I have a love/hate relationship with yaml. On the one hand, I like it being a superset of json, and I can put comments within the file and so much more. On the other hand, I am terrible at synthesizing yaml myself.

If I need to create a deployment yaml, I’ll copy paste one I’ve found online, or copy paste a devops wizardry and change what I need within the file, and likewise for a job yaml.

I rarely use kubectl apply -f *.yaml myself because I’m not a great yaml writer, but on occasion for simple creations I will. If you’re more comfortable using an api interface, you can with python using the official kubernetes python client library!

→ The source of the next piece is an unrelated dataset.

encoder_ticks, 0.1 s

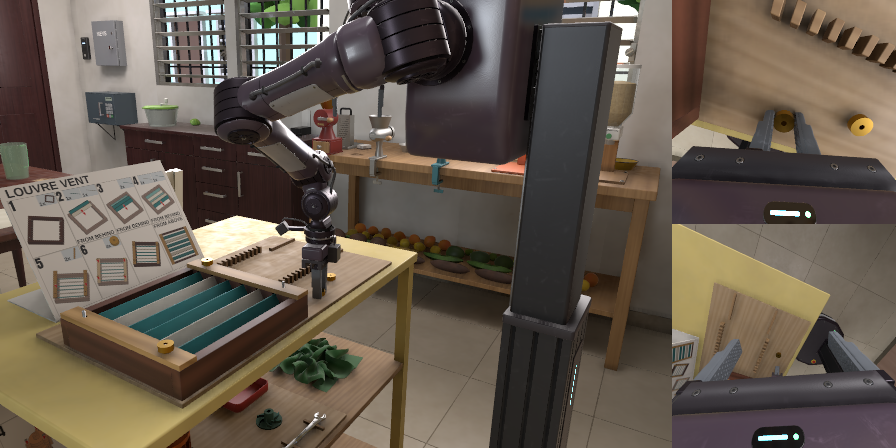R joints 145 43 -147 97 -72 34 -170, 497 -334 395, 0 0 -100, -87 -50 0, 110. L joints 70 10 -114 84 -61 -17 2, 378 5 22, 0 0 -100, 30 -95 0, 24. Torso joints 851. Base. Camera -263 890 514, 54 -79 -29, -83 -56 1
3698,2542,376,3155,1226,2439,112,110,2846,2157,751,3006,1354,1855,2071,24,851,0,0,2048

This I find makes sure I’m deploying what I want in the namespace I want and using the right yaml file and more. You can use kube-ps1 in your terminal as well to know what cluster and namespace you are in in your terminal.

Monitoring

The beauty of deploying an application on kubernetes is its running somewhere else with access to a lot of resources. With that comes the need for good monitoring. Having used all three, in combination or separately, you can’t go wrong with these:

Also, a “Warning” in kubernetes is an error. Confusing, I know.

Where to go from here

I would start with taking an old project and trying to run it in kubernetes. Start simple at first, maybe something which just sleeps as a “deployment”. Then add some requirements and copy the data movement bits of code into that python deploy script. Connect it to a container registry, add some secrets, and run it.

Having developed and deployed production grade code for most of my working career on k8s, it is the tool that in my opinion, all engineers writing application code should familiarize themselves with. There is no better way to handle compute, especially when you’re dealing with a lot of it.